Several differences exist in the experimental approach between this current study and that of Christopoulos et al. (27). First, in their study only the RAMPs, and not the GCGR, were tagged, so it was not possible to comment on where the receptor was trafficked to. Second, in the Christopoulos et al. (27) study, RAMP2 was N-terminally tagged with hemagglutinin, whereas in our study both C-terminally CFP-tagged and native RAMP2 was used. It is the N-terminal that contains the natural, predicted signal peptide sequence of RAMP2, and therefore this may have had a bearing on expression of RAMP2. In line with our findings, using C-terminal receptor-fluorescent protein fusion constructs and cell surface ELISAs of myc-tagged receptors, Weston et al. (29) found that expression of RAMP2 caused a nonsignificant decrease in cell surface expression of GCGR. To ensure that the agonist-stimulated internalization response is not due to glucagon in the serum used to culture these cells, with amplification in the presence of RAMP2, further experiments could be performed with a GCGR antagonist or serum-free medium, or alternatively excess glucagon.

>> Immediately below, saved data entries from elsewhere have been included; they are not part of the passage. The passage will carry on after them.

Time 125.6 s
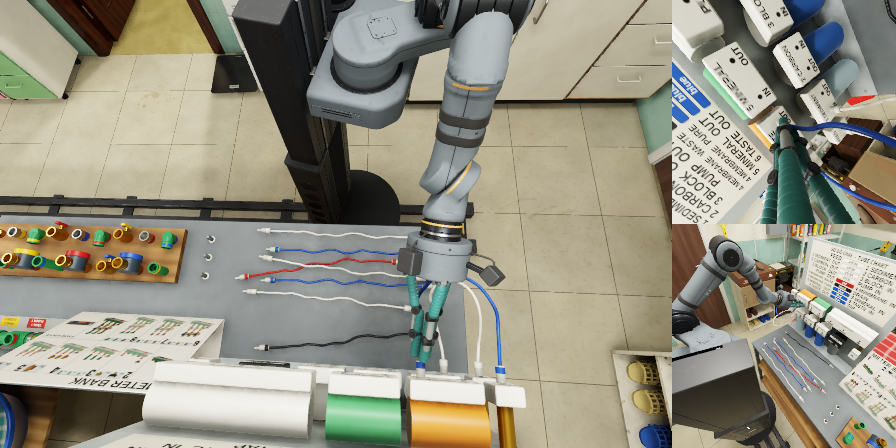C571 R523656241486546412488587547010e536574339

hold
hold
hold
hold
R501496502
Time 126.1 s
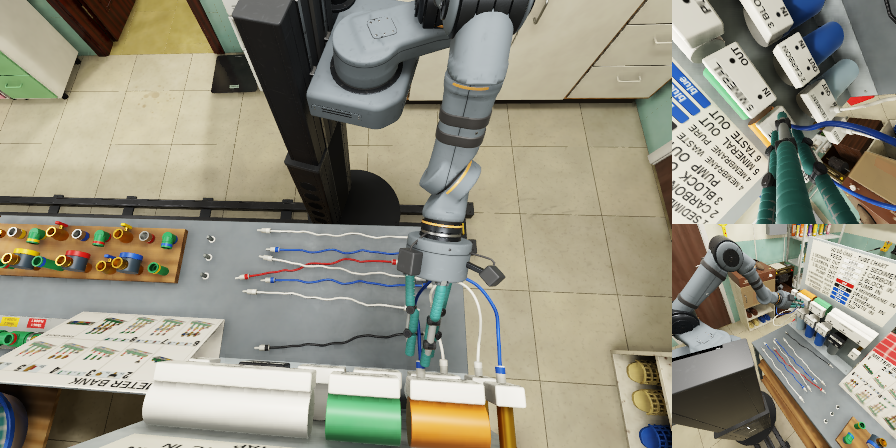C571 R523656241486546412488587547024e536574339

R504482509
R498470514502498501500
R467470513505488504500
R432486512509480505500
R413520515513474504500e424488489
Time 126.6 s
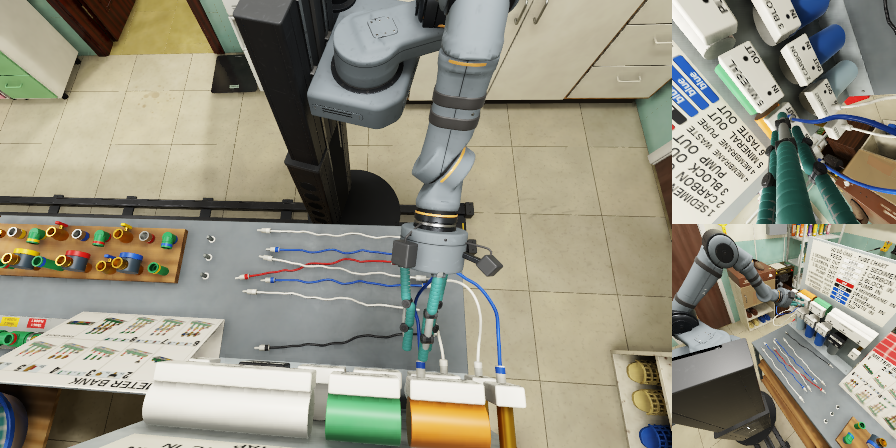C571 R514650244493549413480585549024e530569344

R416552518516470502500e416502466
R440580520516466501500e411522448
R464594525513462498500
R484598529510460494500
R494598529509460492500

Taken together, this work demonstrates that RAMP2 may affect the cell signaling pathways of the GCGR as well as its trafficking within the cell. There are two possible mechanisms by which RAMP2 could influence GCGR pharmacology. A direct effect on binding epitopes of the relevant ligands is possible. Alternatively, RAMP2 could act indirectly by altering the conformation of the GCGR.

This work has added to our understanding of GCGR’s physiologic function and how this may be modified by an allosteric modulator, RAMP2. This could be important in developing new therapeutic avenues for the treatment of obesity and diabetes. Allosteric modulation through the RAMP2 system may allow "biasing" of the signaling pathways to exploit the desirable downstream effects, thus informing the construction of new peptide analogs with selective agonist activities. For example, these might incorporate therapeutically desirable properties, such as appetite suppression and increase in energy expenditure, without unwanted properties, such as increasing hepatic glucose output and hyperglycemia.

The work conducted thus far has been in GCGR-overexpressing cell lines. The logical next step would be to use primary cells in tissue relevant to glucagon receptor physiology. It would be interesting to use CRISPR-Cas9 to delete/replace the endogenous loci in a β or hepatocyte cell line, thus leading to stable and physiologic GCGR expression levels in the presence or absence of RAMP and study function. Additionally, endogenous tissue coexpression of RAMP2 and GCGR has not yet been investigated. RAMP messenger RNA tissue expression using Northern blot analysis was reported initially by McLatchie et al. (17) on their discovery of RAMPs. However, GCGR-relevant tissues, such as brown adipose tissue, hypothalamus, and the nodose ganglion, were not specifically examined. An additional question is whether the RAMP2–GCGR interaction is controlled in a physiologic setting. It would be important to determine what process controls this and what effect it has on glucagon signaling. Coexpression may occur in some tissues under certain conditions and not others because expression of RAMP2 may be controlled by the prevailing physiologic conditions, for example, glucose and insulin levels.

In conclusion, RAMP2 can affect the cell signaling pathways of the GCGR as well as its trafficking within the cell. The effect that RAMP2 has on the GCGR and how this translates in vivo is yet to be determined.